January 1977, Song #2
Note: Click the play button below to play it here or “Play in Pop up” to open a separate little window[display_podcast]
- I’d like to welcome you to where you are
Needless to say the door is always ajar
I’d like to tell you where I am today
I’ll say it before it slips away
I’m something else besides that person over there
I’m something else besides the face I wear
I am the empty hallways
Filled with empty sound
I am the lonely seeker
A case of lost, not found
But there amidst the bitterness
There is a word that sings of you
There is a word that sings of me
That word is “we”
We are the ones who gain and lose
We fight the battles, get the blues
We are the stones of all foundations
We are the lost generations
We are appointed by some knowing force
To occupy the chairs held now by ghosts
Others will follow when their time has come
It’s all the same for everyone
We vainly try to gain the source
Wasted is the kindness of the host
While our groping minds soon are numbed
By the sight of what we have become
We’re something else besides “those people over there”
We’re something else besides the labels that we bear
We are the empty churches
Filled with empty prayer
We are our mother’s sons
Choking in despair
We stand alone amidst our burned out lives
And you don’t seem to care
That we once cared.
We are the ones who gain and lose
We fight the battles, get the blues
We are the stones of all foundations
We are the lost generations
And you don’t seem to care that we once cared….

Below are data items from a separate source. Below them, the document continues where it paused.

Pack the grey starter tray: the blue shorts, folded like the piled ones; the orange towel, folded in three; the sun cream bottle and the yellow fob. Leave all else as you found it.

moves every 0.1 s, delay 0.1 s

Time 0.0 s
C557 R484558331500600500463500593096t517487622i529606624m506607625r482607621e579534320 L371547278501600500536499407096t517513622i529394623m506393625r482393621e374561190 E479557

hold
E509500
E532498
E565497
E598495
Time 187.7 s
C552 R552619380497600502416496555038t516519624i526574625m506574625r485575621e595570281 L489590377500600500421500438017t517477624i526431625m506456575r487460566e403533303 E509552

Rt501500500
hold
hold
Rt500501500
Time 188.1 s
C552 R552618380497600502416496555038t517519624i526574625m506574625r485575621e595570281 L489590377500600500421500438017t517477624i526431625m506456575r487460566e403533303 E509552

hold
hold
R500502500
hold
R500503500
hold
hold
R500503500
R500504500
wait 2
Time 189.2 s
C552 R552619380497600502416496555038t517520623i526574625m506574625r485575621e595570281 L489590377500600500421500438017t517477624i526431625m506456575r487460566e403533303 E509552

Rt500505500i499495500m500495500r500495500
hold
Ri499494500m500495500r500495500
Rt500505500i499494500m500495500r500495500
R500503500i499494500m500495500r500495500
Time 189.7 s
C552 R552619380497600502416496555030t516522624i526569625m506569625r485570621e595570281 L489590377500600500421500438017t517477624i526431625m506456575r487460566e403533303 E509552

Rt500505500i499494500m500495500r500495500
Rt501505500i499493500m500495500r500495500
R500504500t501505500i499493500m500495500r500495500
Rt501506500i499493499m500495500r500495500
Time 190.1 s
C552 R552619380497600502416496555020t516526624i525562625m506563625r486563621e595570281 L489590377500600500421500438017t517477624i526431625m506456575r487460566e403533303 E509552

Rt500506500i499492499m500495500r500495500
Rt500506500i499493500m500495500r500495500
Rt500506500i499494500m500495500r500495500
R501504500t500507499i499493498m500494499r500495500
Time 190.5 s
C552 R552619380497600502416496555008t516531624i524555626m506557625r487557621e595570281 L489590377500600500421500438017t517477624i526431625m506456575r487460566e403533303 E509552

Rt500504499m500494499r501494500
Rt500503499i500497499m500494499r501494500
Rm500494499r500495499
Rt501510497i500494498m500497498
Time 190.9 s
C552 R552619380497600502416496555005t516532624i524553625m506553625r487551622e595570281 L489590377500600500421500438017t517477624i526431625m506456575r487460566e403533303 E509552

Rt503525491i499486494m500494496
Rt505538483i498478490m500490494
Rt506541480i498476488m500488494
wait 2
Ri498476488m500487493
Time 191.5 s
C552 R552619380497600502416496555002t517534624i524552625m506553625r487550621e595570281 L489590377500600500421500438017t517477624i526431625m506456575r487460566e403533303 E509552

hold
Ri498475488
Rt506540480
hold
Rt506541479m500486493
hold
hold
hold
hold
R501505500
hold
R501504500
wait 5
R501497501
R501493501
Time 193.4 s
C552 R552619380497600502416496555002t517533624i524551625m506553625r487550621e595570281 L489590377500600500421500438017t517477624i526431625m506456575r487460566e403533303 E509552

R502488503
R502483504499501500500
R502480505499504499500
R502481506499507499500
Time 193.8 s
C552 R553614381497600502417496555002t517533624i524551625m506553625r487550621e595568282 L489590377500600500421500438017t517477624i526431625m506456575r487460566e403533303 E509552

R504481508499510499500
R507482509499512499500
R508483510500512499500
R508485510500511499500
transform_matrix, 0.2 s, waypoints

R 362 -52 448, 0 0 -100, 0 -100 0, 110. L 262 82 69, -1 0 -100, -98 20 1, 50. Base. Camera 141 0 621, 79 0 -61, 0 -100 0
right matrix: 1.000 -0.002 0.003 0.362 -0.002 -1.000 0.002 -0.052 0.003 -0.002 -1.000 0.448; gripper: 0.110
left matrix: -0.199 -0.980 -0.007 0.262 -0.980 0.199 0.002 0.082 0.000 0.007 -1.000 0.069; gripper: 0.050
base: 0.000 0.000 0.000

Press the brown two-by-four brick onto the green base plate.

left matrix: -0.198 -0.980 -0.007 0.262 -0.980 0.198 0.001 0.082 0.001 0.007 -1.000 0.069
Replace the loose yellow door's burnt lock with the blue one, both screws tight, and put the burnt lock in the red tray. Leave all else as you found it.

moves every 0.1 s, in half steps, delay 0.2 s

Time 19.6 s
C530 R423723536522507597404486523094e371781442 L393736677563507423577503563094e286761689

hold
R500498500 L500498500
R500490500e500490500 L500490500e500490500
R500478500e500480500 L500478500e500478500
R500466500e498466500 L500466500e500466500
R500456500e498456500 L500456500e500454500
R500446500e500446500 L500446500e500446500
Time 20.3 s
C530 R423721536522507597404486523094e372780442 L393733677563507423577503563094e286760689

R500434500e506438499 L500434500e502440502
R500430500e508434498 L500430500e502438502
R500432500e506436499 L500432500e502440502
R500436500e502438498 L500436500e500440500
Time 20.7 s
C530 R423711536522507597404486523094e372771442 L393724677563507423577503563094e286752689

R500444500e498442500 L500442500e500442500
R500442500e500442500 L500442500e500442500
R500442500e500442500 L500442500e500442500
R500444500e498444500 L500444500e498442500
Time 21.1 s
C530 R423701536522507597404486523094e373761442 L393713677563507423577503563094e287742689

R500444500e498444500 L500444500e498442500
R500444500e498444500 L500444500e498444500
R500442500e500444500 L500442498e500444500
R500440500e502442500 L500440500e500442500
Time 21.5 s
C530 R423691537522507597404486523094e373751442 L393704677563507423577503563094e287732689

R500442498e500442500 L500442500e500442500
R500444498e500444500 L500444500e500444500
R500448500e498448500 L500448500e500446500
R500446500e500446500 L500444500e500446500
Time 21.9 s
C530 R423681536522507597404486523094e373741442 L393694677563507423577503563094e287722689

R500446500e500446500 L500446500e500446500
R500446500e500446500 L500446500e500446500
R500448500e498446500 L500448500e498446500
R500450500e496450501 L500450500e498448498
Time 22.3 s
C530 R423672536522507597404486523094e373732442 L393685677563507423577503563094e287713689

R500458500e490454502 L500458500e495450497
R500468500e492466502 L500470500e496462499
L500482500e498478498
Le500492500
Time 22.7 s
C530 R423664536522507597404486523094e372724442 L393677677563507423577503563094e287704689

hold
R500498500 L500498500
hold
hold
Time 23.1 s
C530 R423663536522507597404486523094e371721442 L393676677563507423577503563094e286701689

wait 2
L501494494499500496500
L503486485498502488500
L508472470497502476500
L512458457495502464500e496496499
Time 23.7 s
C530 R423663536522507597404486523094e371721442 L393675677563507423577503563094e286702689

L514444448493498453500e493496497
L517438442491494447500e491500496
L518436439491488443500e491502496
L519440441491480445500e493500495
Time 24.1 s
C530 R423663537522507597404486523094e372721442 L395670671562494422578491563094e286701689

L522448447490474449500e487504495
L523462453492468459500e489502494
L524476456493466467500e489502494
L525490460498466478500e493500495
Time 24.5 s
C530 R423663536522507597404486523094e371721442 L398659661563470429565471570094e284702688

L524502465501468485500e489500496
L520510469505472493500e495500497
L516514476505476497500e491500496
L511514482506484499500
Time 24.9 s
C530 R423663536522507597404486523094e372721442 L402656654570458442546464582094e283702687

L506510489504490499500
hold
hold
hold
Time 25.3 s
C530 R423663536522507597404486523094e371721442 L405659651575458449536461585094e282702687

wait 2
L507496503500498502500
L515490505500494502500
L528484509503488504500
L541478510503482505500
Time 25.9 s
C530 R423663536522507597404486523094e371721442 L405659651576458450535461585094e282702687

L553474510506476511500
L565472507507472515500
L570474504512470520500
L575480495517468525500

Commentary: This was interestingly enough, my mom’s favorite song! I wrote it in the midst of deep existential teen age angst on a church youth group retreat…I was entering into that healthy doubting phase that I’m still in…There’s a nicely produced version of this on my Hesitant Journey Album which at this moment exists in the form of a single vinyl “long playing record” or “LP” I’m hoping to get it transferred to digital format soon. Glancing over these lyrics…I’m glad I’ve let go of a lot of that angst stuff but it was real and honest at the time.